Politics
AIB Submits Bill For Road, Rail, Marine Accidents Investigation
The Accident Investigation Bureau (AIB) has disclosed that a bill to empower the bureau to investigate rail, road and marine accidents and serious incidents is currently before the Senate.
AIB’s Commissioner, Mr Akin Olateru, confirmed the development to newsmen in Lagos yesterday.
Olateru noted that the Federal Executive Council had approved its proposal for the new draft bill of AIB, adding that the bill was on the table at the upper chamber before the Senate went on recess.
“We are currently working on the possibility and the approval by the National Assembly of AIB going multimodal in our operations.

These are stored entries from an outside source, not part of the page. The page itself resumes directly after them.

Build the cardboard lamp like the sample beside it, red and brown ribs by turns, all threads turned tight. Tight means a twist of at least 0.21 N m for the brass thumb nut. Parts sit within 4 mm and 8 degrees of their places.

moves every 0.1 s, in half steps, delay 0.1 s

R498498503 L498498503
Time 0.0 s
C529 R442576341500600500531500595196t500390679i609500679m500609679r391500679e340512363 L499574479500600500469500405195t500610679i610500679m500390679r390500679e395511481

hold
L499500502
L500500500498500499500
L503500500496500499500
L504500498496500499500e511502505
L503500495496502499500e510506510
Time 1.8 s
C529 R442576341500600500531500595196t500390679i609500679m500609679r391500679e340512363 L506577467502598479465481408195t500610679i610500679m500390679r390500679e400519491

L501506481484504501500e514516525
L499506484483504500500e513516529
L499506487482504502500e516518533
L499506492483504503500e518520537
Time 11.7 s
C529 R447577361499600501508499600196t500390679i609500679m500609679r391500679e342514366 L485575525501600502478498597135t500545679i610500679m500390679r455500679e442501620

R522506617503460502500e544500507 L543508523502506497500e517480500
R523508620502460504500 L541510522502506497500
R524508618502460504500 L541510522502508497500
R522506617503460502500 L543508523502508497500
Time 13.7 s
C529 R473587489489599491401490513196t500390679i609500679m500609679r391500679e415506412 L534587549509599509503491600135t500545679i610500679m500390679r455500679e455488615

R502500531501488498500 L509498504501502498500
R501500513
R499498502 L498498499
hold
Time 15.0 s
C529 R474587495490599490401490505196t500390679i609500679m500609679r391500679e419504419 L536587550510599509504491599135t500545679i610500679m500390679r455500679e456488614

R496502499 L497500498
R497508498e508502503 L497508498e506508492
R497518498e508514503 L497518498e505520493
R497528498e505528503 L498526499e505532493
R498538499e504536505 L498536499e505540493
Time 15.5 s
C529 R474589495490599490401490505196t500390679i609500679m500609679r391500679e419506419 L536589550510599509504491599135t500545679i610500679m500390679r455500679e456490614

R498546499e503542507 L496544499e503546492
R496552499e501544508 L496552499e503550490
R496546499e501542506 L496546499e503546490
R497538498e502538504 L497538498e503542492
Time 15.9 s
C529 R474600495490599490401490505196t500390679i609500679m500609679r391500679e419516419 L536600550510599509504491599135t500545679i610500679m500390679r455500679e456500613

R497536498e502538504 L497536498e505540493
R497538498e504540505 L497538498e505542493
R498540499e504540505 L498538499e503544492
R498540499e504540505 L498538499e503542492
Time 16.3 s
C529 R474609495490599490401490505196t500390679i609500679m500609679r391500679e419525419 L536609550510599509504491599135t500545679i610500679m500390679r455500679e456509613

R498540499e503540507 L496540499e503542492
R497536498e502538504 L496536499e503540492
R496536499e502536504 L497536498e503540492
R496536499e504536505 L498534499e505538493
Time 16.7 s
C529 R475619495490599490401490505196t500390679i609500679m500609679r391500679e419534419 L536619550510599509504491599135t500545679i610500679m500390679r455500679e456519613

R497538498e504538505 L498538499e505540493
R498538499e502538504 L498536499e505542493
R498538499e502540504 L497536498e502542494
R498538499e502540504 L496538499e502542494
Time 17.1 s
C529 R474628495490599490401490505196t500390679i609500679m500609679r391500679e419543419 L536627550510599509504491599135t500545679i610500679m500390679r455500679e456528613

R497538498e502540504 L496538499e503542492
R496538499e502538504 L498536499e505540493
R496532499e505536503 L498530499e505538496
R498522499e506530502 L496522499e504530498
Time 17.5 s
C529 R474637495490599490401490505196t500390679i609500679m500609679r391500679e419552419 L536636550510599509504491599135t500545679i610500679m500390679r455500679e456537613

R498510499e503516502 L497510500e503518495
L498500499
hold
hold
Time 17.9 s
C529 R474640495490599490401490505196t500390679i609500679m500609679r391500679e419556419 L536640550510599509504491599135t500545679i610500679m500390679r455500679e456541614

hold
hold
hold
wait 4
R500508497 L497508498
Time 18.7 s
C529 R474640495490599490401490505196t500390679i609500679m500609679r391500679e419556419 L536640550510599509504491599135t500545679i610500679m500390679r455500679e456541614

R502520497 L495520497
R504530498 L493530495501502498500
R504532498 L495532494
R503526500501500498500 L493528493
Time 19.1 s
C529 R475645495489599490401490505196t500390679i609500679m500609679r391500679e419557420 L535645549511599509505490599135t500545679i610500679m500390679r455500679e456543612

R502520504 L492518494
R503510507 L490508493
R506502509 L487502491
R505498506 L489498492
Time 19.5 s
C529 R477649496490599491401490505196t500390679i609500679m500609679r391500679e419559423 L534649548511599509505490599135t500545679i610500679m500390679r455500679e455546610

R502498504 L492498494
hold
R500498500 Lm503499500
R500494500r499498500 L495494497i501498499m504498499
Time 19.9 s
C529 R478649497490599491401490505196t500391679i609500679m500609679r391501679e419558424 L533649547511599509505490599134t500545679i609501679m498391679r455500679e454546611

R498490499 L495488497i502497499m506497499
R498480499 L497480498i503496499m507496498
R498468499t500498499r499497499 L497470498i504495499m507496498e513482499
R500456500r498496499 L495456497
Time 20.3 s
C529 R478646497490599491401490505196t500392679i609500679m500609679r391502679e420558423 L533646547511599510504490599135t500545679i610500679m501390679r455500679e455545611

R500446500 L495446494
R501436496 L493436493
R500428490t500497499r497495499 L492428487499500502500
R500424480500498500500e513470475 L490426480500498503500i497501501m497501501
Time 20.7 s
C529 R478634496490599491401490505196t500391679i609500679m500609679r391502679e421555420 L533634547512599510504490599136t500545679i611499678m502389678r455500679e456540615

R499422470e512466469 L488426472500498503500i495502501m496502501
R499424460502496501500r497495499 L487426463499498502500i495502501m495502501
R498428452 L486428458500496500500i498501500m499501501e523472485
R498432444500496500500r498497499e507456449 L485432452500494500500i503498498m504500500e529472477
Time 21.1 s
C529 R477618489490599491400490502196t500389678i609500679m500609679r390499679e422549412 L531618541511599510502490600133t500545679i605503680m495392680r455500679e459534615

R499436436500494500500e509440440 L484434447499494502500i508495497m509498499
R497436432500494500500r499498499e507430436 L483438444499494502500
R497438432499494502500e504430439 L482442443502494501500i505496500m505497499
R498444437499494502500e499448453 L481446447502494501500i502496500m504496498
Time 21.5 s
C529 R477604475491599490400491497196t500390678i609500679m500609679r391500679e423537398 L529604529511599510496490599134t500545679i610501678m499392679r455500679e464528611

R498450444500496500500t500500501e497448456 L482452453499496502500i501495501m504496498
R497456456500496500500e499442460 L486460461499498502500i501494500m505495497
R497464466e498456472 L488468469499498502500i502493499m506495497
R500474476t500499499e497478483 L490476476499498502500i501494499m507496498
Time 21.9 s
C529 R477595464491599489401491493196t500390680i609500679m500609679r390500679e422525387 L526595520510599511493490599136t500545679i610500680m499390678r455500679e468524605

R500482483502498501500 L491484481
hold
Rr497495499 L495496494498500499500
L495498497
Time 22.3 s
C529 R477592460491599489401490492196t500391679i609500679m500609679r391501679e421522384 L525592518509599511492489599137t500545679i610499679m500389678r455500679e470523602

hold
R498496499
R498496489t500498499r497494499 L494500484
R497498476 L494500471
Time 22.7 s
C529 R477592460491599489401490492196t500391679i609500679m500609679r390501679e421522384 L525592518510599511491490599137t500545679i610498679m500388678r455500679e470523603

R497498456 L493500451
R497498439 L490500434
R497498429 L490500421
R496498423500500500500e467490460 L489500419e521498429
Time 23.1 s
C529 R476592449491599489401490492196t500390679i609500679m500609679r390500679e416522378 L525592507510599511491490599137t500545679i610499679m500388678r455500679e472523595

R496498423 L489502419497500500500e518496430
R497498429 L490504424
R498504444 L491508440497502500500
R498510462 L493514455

“Going multimodal means we are not just going to be investigating air accidents alone but we will be investigating rail, marine and road accidents.
“We will be joining other nations around the world who operate the multimodal system.
“Hopefully, before the end of this year, this bill will be passed and that will make AIB Nigeria one of the top nations that operate multimodal system,” he said.
According to him, if an organisation remains stagnant in its operations without research and development, then the world would go pass the organisation.
“Today, if you talked about mobile phone, you will talk of Samsung and Apple, why? Research and development.
“For any company to survive in this world, it must invest heavily on research and development.
“This is why AIB Nigeria went back to the drawing board and came out with the review of our regulation to take care of those things we have missed and to ensure we are on top of our game,” he said.
Olateru said the techniques of accident investigation whether it was road, rail, marine, or air was the same, while the end goal remained how to prevent future occurrence.
He said in preparation for the multimodal system in the last one year, AIB had sent 30 of its investigators to Cranfield University in United Kingdom to train on the multimodal accident investigation.
He said they were all back in Nigeria and it had another two investigators going in September to complete the cycle.
He added that the organisation was also working closely with the U.S.-NTSB and Singapore-NTSB on training.